Site information
- Type: Airfield
- Controlled by: Vietnam People's Air Force
- Condition: abandoned

Location
- Coordinates: 17°39′35″N 106°13′04″E﻿ / ﻿17.65972°N 106.21778°E

Site history
- Built: 1969
- In use: 1969-72
- Battles/wars: Vietnam War Battle of Dong Hoi

= Khe Gát Airfield =

Former military airfield in Quang Binh, Vietnam

Khe Gát Airfield (Vietnamese: Sân bay Khe Gát, also known as Khe Phat Airfield) was a military airfield in Bo Trach District, Quang Binh, Vietnam. It was built within seven months in 1969 and played a major role for the Vietnam People's Air Force during the Battle of Dong Hoi in April 1972. Nowadays it is part of the Ho Chi Minh Highway.

==History==
On 19 April 1972, two MiG-17s piloted by Lê Xuân Dị and Nguyễn Văn Bảy "B" took off from the airfield. At approximately 17:00, one of the MiG-17s scored a direct hit on USS Higbee with a BETAB-250 (250 kg) bomb, after failing to hit its target twice on two previous attack runs.
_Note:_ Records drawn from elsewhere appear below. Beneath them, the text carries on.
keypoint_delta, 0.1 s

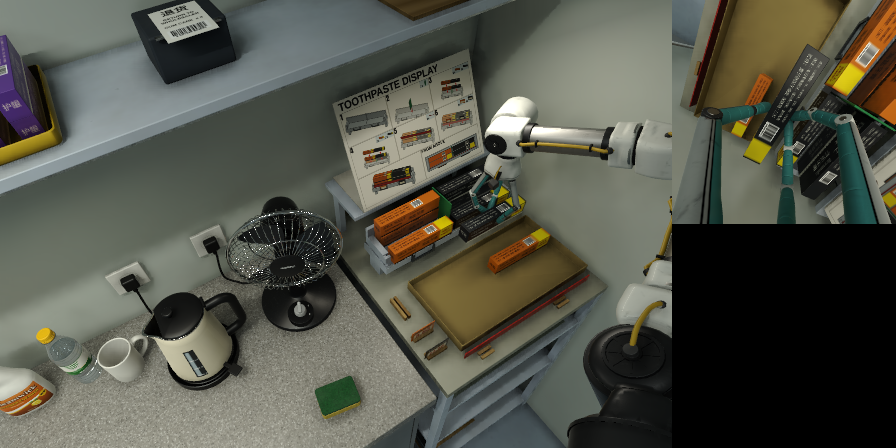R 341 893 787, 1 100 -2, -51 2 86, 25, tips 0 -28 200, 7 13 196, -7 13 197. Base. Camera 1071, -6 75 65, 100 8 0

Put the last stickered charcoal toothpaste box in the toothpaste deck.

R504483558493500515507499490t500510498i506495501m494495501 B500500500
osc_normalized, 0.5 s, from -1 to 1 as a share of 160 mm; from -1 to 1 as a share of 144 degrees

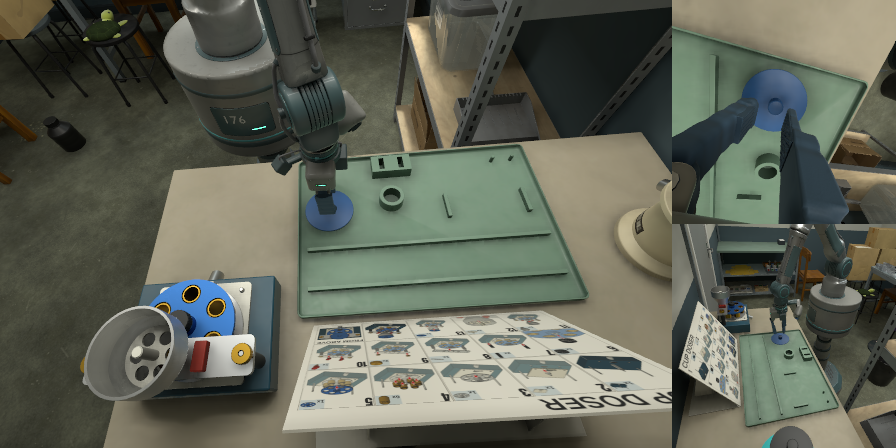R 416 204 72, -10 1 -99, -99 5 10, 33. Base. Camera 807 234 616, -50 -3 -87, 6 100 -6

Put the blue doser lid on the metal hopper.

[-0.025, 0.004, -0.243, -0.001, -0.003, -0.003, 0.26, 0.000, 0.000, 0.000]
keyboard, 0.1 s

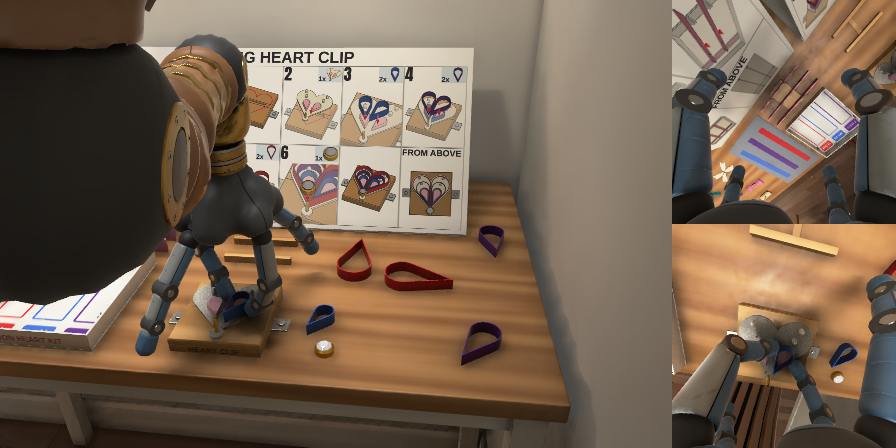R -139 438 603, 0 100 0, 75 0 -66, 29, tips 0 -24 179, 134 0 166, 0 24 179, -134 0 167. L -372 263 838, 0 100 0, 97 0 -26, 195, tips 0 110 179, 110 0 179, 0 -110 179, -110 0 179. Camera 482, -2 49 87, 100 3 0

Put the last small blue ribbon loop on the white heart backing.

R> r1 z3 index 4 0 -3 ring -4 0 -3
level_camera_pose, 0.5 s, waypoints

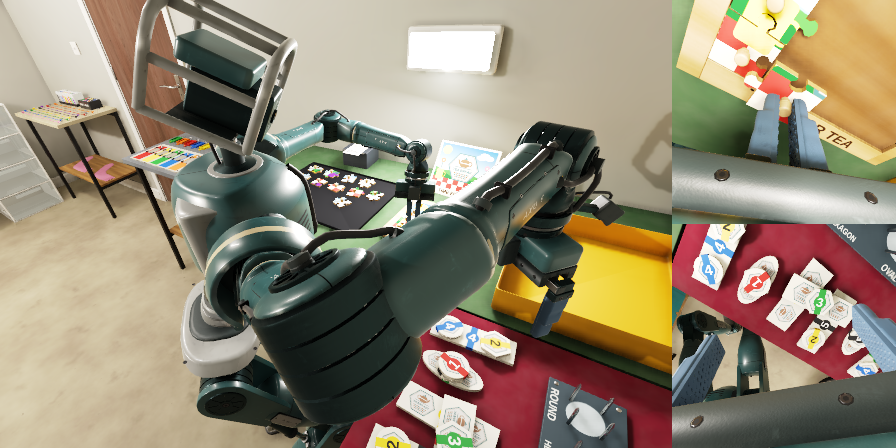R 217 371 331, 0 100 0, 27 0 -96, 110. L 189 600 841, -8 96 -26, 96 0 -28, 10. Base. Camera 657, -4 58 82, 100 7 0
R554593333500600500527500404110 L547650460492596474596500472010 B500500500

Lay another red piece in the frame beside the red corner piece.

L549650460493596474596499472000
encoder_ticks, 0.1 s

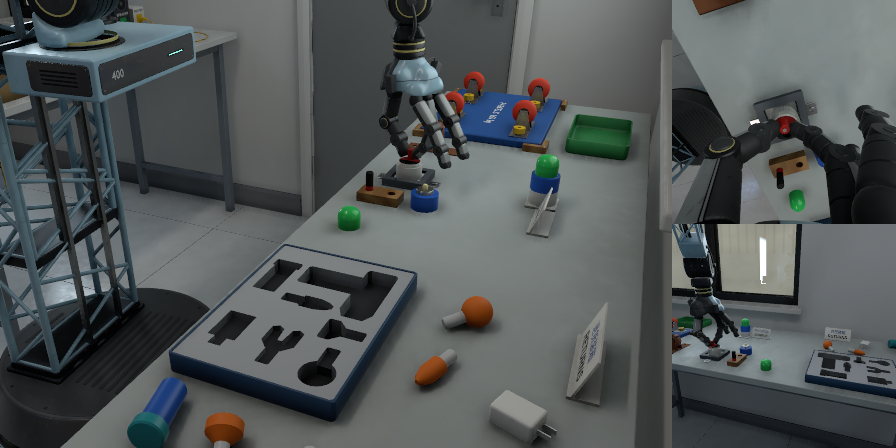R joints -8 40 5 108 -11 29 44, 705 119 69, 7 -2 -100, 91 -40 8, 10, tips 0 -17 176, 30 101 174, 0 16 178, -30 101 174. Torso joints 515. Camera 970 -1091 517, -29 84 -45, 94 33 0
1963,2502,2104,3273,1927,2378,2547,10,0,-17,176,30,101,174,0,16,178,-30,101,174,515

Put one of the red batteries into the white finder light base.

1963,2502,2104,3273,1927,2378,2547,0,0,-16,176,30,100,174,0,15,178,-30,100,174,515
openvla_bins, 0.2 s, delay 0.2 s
The attack crippled Higbee's 5-inch gun turret, impaired its steering and propulsion, and wounded 4 sailors on deck. Another MiG-17 simultaneously aimed its bombs at USS Oklahoma City but missed the target.

The U.S. later responded by bombardment against Vinh and Dong Hoi on the same day and the following, and an air strike by 33 aircraft on April 22 at the airfield. The U.S claimed destroying one MiG and damaging another on the ground. According to the North Vietnamese, one MiG-17 was damaged.